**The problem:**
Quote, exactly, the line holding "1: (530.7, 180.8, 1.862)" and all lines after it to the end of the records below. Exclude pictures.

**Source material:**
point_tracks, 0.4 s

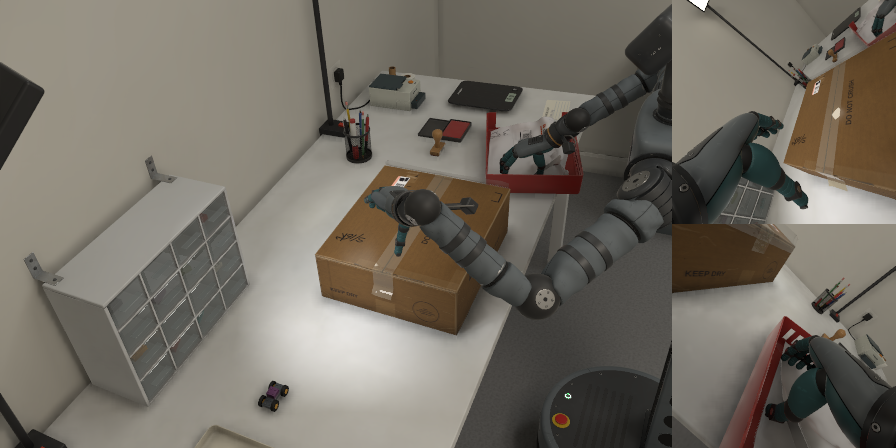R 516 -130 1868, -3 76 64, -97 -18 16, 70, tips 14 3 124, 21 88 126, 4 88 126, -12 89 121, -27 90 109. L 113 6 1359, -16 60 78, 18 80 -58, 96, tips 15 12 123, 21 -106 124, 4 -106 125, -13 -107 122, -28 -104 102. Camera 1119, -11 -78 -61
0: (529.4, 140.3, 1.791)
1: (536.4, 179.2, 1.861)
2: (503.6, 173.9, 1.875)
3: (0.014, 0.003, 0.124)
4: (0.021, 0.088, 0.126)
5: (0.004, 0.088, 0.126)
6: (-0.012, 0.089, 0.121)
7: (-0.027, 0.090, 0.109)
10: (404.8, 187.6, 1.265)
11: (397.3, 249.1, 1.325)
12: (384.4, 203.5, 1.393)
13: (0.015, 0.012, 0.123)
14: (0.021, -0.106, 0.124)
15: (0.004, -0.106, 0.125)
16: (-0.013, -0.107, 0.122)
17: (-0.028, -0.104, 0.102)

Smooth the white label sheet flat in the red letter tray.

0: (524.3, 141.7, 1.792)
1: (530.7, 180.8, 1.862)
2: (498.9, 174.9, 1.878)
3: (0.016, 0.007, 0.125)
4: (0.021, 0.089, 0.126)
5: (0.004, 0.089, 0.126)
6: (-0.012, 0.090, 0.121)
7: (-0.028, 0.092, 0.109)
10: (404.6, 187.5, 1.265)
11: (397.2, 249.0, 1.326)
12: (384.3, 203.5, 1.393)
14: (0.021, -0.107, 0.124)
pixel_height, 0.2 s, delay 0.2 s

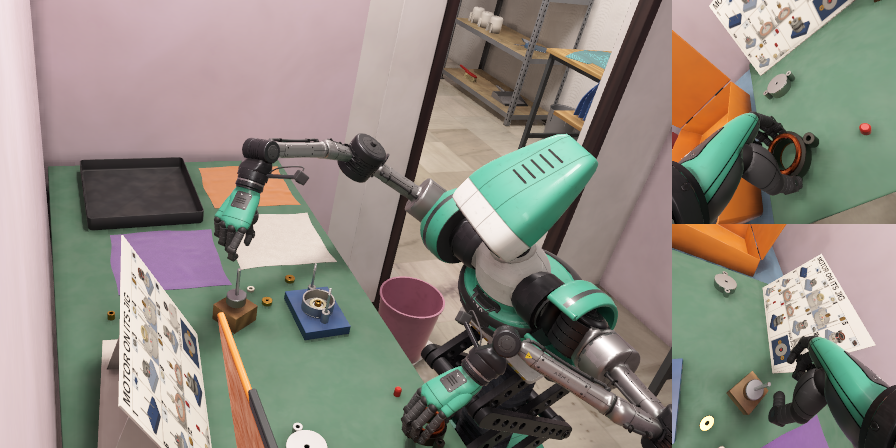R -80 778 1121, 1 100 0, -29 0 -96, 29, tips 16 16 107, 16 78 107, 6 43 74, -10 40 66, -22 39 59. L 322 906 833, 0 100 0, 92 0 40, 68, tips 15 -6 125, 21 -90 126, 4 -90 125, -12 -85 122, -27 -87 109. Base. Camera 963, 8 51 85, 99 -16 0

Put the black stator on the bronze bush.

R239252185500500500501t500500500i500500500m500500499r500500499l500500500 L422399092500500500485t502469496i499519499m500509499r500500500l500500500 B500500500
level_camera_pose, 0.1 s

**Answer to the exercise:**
1: (530.7, 180.8, 1.862)
2: (498.9, 174.9, 1.878)
3: (0.016, 0.007, 0.125)
4: (0.021, 0.089, 0.126)
5: (0.004, 0.089, 0.126)
6: (-0.012, 0.090, 0.121)
7: (-0.028, 0.092, 0.109)
10: (404.6, 187.5, 1.265)
11: (397.2, 249.0, 1.326)
12: (384.3, 203.5, 1.393)
14: (0.021, -0.107, 0.124)
pixel_height, 0.2 s, delay 0.2 s

R -80 778 1121, 1 100 0, -29 0 -96, 29, tips 16 16 107, 16 78 107, 6 43 74, -10 40 66, -22 39 59. L 322 906 833, 0 100 0, 92 0 40, 68, tips 15 -6 125, 21 -90 126, 4 -90 125, -12 -85 122, -27 -87 109. Base. Camera 963, 8 51 85, 99 -16 0

Put the black stator on the bronze bush.

R239252185500500500501t500500500i500500500m500500499r500500499l500500500 L422399092500500500485t502469496i499519499m500509499r500500500l500500500 B500500500
level_camera_pose, 0.1 s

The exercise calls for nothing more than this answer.